We have implemented a CNN approach, which is a special type of neural network designed for processing data with relevant spatial patterns Goodfellow et al. (2016). Unlike traditional methods whihc require manual feature extraction, such as textures and shapes, a CNN directly processes raw pixel data from the image to extract pertinent features Simonyan and Zisserman (2015).

At the core of a CNN is the convolution operation. The network takes an input feature map, represented as a three-dimensional matrix, and extracts tiles from it. Filters are applied to these tiles to compute new features, resulting in an output feature map (convolved feature) that may differ in size and depth from the input. These filters move across the input feature map grid both horizontally and vertically, one pixel at a time, extracting the corresponding tiles. Each convolutional layer performs this operation and passes the result to the next layer. The filter, or kernel, can be adjusted by modifying hyperparameters such as its size or stride. This process is analogous to the response of a neuron in the visual cortex, where each convolutional neuron processes information only from its receptive field. While fully connected feedforward neural networks could theoretically be used to extract features and classify data of this nature, they become impractical for large inputs like high-resolution images due to the massive number of neurons required, even in a shallow architecture.

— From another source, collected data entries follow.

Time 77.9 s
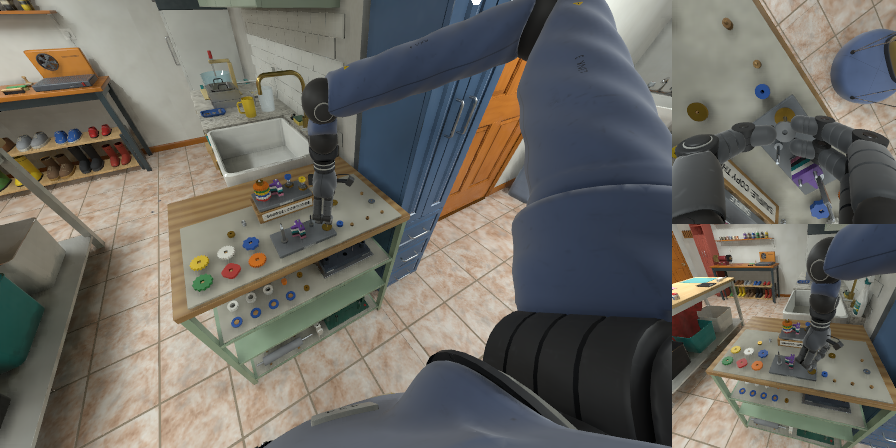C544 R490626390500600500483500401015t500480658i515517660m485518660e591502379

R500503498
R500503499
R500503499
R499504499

Following each convolution operation, the CNN applies an activation function to the convolved feature, introducing non-linearity into the model. This non-linearity allows the network to adapt to various data types and to differentiate between different outcomes effectively.

A pooling layer is typically applied after the convolution operation to downsample the convolved feature map, reducing its dimensionality while preserving the most relevant feature information. This layer operates similarly to the convolutional layer by sliding over the feature map, extracting tiles, and performing a simple calculation on each, such as the maximum (max pooling) or average value (average pooling). Pooling helps summarize the presence of features, making representations invariant to small translations in the input data and improving computational efficiency. Pooling layers are often inserted periodically between successive convolutional layers in a CNN architecture. The rationale behind pooling is that the precise location of a feature is less important than its general location relative to other features.

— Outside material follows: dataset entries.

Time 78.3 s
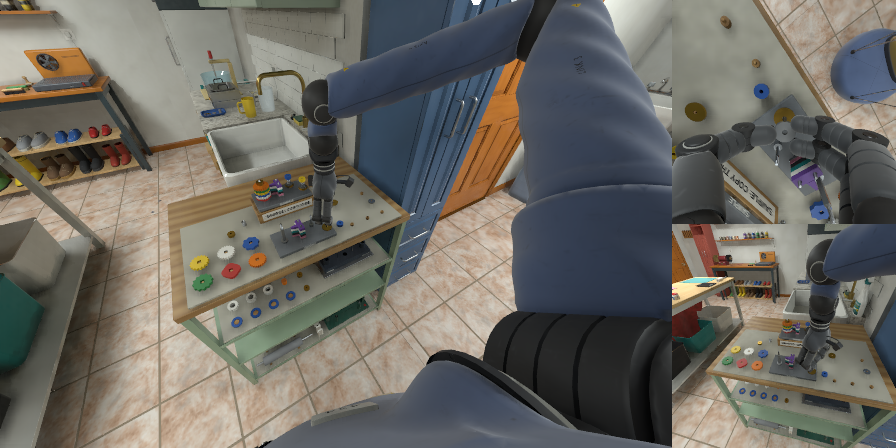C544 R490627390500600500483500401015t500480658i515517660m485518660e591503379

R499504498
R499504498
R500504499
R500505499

The fully connected (FC) layer functions similarly to those found in conventional neural network models, operating on a flattened input where each input is connected to all neurons. The output from the convolution and pooling layers is flattened and fed into the fully connected layer, where numerous dot product operations are performed to produce the final output. FC layers are typically found toward the end of a CNN architecture and are used to optimize objectives such as class scores.

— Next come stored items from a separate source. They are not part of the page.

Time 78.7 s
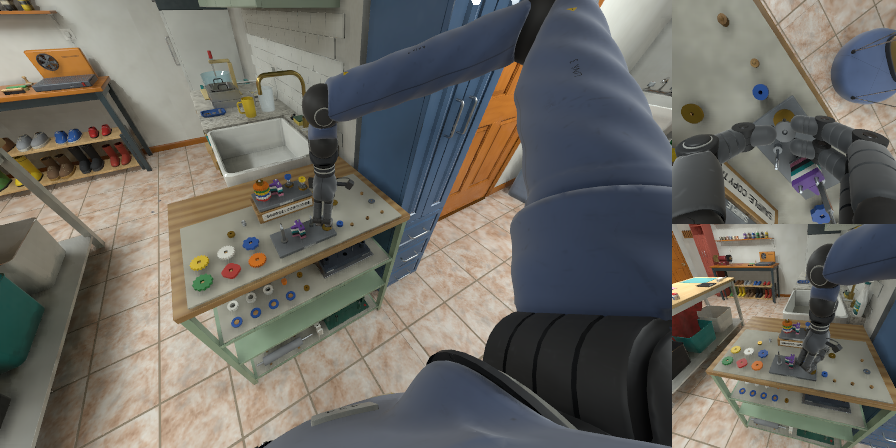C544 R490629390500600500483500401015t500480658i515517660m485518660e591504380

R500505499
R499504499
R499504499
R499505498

There are numerous ways to design a convolutional neural network, involving choices related to depth, width, number and size of filters, stride, and more. These decisions are often empirical, based on the input data type and inspired by successful architectures for similar tasks. Nonetheless, some design patterns are commonly found across CNN architectures Sigaki et al. (2020). These include simplicity, symmetry, incremental feature construction, normalisation, and downsampling as the network depth increases Szegedy et al. (2015). Our design choices, though guided by these principles, were largely determined through trial-and-error and cross-validation across several network parameters.